We are dedicated to transforming the despair of addiction into a purposeful life of confidence, self-respect and happiness. We want to give recovering addicts the tools to return to the outside world completely substance-free and successful. The best way to handle a relapse is to take quick action to seek help, whether it’s intensifying support from family, friends, and peers or entering a treatment program.

Instead, you can clean your body, mind and soul from the toxic binds that keep you intoxicated even when you want to be sober. With substance addictions, thorough and thought-out preparation can be important to success. Contemplators typically benefit from non-judgmental information-giving and motivational approaches to encouraging change . And if today is as far ahead as you’re ready to look, that’s okay too.

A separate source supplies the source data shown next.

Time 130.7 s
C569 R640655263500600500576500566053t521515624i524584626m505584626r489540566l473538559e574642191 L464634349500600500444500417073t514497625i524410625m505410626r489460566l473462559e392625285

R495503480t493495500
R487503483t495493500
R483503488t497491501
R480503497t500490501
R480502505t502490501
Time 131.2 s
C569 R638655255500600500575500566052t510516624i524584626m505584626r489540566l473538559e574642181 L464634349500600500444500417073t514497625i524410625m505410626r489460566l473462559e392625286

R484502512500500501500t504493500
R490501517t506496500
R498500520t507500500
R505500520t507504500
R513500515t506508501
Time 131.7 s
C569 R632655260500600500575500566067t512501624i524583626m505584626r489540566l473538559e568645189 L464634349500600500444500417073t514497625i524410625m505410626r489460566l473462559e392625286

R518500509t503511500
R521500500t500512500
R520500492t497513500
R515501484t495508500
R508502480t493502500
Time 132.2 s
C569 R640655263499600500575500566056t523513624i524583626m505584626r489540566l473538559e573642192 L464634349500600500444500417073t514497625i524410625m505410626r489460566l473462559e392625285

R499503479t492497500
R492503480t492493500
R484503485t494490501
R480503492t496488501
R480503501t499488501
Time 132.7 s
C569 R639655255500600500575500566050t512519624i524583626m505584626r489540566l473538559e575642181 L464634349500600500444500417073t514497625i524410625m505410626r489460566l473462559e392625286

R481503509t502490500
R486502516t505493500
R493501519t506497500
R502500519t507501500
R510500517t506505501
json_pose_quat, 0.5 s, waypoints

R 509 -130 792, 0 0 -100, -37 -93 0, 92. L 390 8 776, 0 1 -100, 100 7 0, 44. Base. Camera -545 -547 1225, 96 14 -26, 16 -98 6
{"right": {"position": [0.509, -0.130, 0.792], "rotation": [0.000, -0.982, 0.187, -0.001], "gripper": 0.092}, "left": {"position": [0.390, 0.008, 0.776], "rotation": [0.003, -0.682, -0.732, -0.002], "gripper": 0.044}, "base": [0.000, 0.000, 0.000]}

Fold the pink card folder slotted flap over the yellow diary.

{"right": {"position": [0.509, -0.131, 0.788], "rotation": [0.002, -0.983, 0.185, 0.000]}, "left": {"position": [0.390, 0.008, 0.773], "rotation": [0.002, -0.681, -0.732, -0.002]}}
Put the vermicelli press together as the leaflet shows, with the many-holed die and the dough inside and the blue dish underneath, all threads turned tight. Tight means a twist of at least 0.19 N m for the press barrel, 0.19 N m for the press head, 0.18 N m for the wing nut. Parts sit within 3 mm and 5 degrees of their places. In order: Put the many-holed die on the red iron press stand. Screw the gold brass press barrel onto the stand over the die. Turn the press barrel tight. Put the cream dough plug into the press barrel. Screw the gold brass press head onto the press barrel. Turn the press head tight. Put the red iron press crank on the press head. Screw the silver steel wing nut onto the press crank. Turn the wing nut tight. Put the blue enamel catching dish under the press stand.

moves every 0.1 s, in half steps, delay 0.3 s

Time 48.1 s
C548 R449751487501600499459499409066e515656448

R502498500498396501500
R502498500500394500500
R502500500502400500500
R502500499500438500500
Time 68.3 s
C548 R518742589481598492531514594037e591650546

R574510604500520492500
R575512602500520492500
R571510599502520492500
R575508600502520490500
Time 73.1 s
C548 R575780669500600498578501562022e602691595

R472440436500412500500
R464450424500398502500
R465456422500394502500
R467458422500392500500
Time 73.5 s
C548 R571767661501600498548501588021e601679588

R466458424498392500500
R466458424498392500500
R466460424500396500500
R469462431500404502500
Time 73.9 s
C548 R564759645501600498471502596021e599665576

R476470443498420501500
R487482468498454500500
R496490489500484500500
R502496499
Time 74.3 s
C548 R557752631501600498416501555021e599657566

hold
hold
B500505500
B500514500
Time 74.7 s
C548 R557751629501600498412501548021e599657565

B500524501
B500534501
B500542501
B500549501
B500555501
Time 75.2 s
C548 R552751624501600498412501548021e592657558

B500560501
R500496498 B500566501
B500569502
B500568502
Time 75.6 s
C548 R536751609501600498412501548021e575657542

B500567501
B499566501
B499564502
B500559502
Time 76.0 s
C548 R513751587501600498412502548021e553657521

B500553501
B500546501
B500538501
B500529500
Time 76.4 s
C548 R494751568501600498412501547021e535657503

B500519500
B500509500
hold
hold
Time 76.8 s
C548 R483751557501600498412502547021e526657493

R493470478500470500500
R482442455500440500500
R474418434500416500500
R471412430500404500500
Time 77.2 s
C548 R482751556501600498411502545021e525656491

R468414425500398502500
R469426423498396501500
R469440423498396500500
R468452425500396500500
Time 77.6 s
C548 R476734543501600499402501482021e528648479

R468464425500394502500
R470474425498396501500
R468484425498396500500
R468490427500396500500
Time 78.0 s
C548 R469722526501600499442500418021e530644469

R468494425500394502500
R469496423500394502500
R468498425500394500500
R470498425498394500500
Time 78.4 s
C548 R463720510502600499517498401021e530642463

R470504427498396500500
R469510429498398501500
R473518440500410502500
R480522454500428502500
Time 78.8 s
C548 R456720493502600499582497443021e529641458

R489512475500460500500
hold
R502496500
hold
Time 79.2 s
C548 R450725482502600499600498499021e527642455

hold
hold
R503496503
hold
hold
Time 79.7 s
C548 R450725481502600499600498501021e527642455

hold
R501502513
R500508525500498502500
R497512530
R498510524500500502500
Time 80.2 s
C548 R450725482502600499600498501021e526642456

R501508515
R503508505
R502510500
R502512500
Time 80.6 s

The new coping mechanisms that they have learned about in the action phase will be practised regularly here as a person settles into a sober lifestyle. Though there still may be an urge to drink, generally people during this stage are able to manage it, and this urge is likely balanced by a newfound feeling of freedom. To the person struggling with alcohol addiction, it is no longer enough to consider treatment. The potential for attending a substance abuse treatment program is a true option. Alcoholics Anonymous or AA is the original recovery program that brought the world the 12 steps of recovery. It is recommended that alcohol abuse recovery take place at an inpatient facility in more serious cases.


The 12 steps are challenging for every anyone struggling with a substance use problem, no matter what their addiction. Going through the ways your addiction has taken away from your life and how it has impacted others may be painful. While working with a sponsor is expected during the steps, the best chance of recovery comes from a combination of efforts. Bear in mind that recovery is a lifelong process (but it does get easier!). Helping a person recovering from an addiction can come down to helping them connect to treatment—if they’re not already doing so—and encouraging support groups like AA.

Research and clinical experience have identified a number of factors that promote recovery. Another is reorienting the brain circuitry of desire—finding or rediscovering a passion or pursuit that gives meaning to life and furnishes personal goals that are capable of supplanting the desire for drugs. A third is establishing and maintaining a strong sense of connection to others; support helps people stay on track, and it helps retune the neural circuits of desire and goal-pursuit. Learning new coping skills for dealing with unpleasant feelings is another pillar of recovery. You may have heard before that “the first 30 days can be the hardest,” and experts tend to agree. During this time, the body and mind go through a substantial process of recovery.

Though it may seem counterintuitive, positive effects are signals to stay with treatment, and continue to utilize your tools. If medication is part of your treatment plan, reduced alcohol cravings and a greater sense of control are signs that it is working. In therapy, feeling better equipped in your daily life shows that your new skills are developing.